Doğmamış çocuğa fitre verilir mi sorusu, bilhassa fitre vaktinin gündeme gelmesiyle birlikte araştırılmaya başlandı.
Diyanet İşleri Başkanlığı’nın anne karnındaki çocuğa fitre verilir mi sorusuna verdiği yanıtı arayan pek çok kişi, internet üzerinden ayrıntıları sorguluyor.
Pekala, doğmamış çocuğa fitre verilir mi? İşte Diyanet’in cevabı..
DOĞMAMIŞ BEBEK İÇİN FİTRE VERİLİR Mİ?
Doğmamış bebeğe fitre verilir mi sorusuna Diyanet İşleri Başkanlığı tarafından verilen karşılık şu formda;
“Fıtır sadakasının dinen gerekmesinin (vücub) sebebi, ilgili hadislere dayanılarak “sağ olma” (sağ olarak Ramazan bayramına kavuşmuş olma) halinde belirlenmiştir.

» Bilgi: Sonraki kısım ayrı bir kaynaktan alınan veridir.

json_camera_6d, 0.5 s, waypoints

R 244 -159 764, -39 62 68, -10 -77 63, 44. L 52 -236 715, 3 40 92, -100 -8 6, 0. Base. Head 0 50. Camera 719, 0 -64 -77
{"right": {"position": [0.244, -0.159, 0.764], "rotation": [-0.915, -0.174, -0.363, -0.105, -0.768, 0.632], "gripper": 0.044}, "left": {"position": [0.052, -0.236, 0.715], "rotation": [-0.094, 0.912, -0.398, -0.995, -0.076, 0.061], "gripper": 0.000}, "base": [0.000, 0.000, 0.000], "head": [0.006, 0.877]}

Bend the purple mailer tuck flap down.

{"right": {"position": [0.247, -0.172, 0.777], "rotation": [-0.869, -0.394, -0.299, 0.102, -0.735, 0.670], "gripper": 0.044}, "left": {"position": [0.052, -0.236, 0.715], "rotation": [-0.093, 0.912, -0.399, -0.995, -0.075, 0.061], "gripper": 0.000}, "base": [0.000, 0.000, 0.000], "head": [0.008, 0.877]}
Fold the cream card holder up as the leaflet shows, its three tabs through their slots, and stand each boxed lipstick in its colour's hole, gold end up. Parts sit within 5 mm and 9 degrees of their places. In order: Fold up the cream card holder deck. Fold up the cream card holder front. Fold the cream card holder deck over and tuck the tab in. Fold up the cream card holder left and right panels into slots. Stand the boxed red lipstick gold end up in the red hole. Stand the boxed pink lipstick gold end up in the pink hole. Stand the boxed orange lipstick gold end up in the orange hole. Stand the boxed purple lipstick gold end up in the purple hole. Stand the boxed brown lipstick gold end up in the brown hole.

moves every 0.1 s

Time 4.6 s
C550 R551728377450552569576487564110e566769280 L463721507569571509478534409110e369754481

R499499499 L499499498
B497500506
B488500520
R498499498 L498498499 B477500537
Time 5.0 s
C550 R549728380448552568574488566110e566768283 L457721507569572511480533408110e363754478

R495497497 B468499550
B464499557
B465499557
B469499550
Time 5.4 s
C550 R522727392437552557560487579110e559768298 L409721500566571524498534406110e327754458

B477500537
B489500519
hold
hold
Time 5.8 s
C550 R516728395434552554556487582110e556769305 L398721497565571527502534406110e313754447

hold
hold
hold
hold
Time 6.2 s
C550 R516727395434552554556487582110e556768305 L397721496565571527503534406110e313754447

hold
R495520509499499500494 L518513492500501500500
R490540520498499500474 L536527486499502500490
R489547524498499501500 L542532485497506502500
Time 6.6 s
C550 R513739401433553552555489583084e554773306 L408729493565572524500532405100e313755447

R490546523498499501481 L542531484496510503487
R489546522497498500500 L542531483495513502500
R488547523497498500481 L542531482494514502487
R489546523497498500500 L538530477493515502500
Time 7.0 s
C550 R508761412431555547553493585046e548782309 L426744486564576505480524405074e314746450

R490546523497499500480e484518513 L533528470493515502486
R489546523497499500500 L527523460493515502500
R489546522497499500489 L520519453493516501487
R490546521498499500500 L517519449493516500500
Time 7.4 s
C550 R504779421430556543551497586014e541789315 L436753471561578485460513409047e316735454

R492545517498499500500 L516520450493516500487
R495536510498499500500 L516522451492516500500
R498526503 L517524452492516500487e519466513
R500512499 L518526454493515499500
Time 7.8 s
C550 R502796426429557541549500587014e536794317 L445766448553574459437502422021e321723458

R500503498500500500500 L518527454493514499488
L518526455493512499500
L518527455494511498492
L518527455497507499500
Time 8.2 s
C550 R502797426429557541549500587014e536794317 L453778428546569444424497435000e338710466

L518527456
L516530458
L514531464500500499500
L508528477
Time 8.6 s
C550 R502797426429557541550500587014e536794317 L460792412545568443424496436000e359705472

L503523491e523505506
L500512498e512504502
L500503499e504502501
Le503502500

Bu prestijle Ramazan bayramından evvel doğan bebekler için fitre vermek gerekir.”
KİMLER FİTRE VERMEKLE YÜKÜMLÜDÜR?
Ramazan bayramına kavuşan, temel muhtaçlıklarının ve bir yıllık borçlarının dışında nisap ölçüsü (80.18 gr. altın yahut bu değerde) mala sahip olan müslümanlar kendileri ve velayetleri altındaki şahıslar için fıtır sadakası vermekle yükümlüdürler (Kâsânî, Bedâî’, II, 70, 72).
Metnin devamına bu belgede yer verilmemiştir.